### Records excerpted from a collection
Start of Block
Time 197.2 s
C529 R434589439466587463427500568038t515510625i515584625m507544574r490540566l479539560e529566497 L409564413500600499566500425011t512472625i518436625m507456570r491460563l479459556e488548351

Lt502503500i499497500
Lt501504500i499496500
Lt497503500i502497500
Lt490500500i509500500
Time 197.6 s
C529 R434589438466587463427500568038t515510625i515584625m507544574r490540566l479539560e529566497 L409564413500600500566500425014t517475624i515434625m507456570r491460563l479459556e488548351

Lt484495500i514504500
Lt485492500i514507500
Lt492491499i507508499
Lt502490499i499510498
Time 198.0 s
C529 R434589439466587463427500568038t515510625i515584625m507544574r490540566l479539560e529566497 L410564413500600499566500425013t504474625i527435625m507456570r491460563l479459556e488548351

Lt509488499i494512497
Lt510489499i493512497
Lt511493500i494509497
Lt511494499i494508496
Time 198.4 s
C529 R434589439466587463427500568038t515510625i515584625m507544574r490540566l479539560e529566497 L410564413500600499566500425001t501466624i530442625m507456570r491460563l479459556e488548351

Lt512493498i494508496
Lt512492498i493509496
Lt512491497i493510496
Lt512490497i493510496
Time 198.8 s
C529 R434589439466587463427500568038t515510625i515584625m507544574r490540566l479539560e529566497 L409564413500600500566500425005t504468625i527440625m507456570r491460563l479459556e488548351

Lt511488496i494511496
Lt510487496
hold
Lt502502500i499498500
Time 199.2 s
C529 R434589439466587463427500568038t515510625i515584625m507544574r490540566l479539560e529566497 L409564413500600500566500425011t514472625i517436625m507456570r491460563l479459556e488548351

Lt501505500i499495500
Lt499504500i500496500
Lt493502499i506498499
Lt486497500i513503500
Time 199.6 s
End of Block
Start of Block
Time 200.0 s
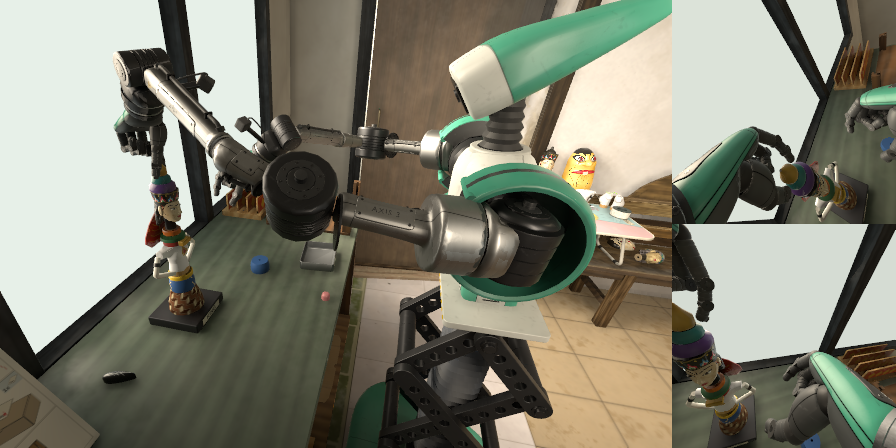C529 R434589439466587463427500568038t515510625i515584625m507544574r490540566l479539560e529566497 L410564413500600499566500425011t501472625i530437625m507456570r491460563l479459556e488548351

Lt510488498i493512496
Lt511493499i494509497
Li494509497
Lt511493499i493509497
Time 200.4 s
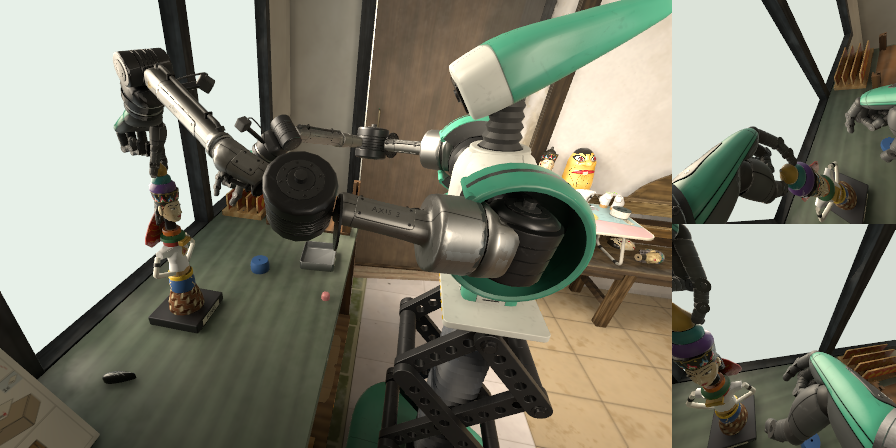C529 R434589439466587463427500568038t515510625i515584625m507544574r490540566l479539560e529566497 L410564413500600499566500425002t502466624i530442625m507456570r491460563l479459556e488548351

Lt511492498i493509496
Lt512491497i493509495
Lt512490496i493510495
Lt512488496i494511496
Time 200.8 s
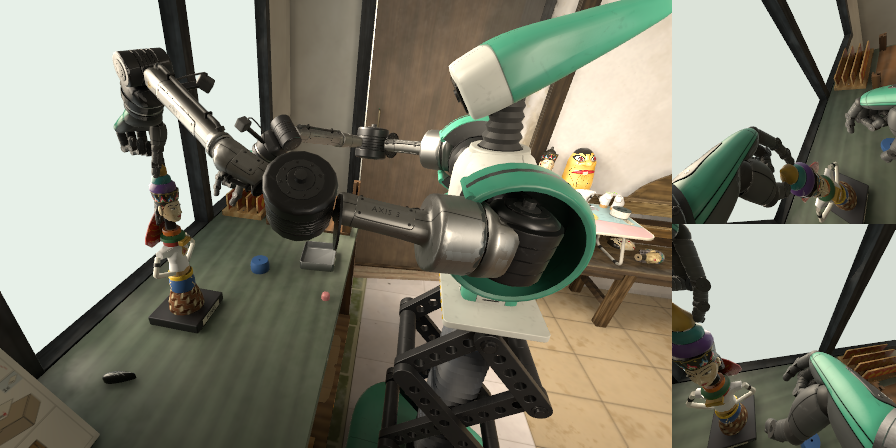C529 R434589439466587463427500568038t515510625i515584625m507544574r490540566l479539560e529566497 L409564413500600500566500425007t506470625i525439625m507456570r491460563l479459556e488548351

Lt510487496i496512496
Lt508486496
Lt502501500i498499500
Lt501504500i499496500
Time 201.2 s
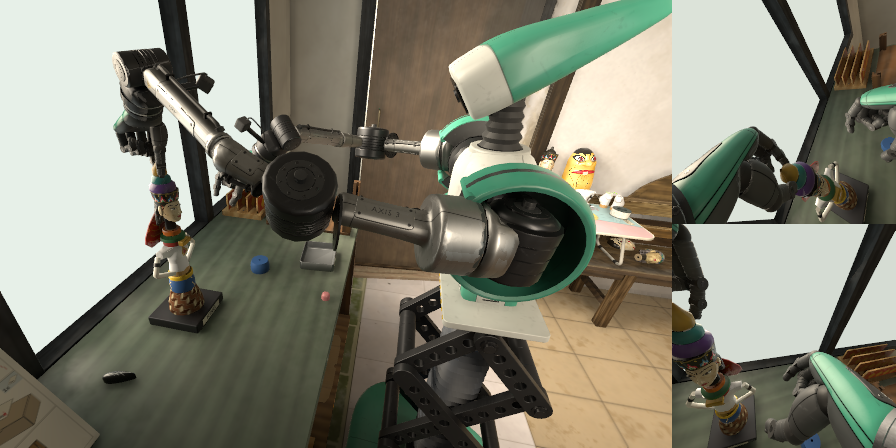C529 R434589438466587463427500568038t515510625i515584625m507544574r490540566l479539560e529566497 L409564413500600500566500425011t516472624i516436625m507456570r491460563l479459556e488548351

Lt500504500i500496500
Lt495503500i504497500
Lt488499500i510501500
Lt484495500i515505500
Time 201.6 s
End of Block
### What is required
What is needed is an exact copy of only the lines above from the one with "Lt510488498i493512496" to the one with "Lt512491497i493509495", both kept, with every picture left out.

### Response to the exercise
Lt510488498i493512496
Lt511493499i494509497
Li494509497
Lt511493499i493509497
Time 200.4 s
C529 R434589439466587463427500568038t515510625i515584625m507544574r490540566l479539560e529566497 L410564413500600499566500425002t502466624i530442625m507456570r491460563l479459556e488548351

Lt511492498i493509496
Lt512491497i493509495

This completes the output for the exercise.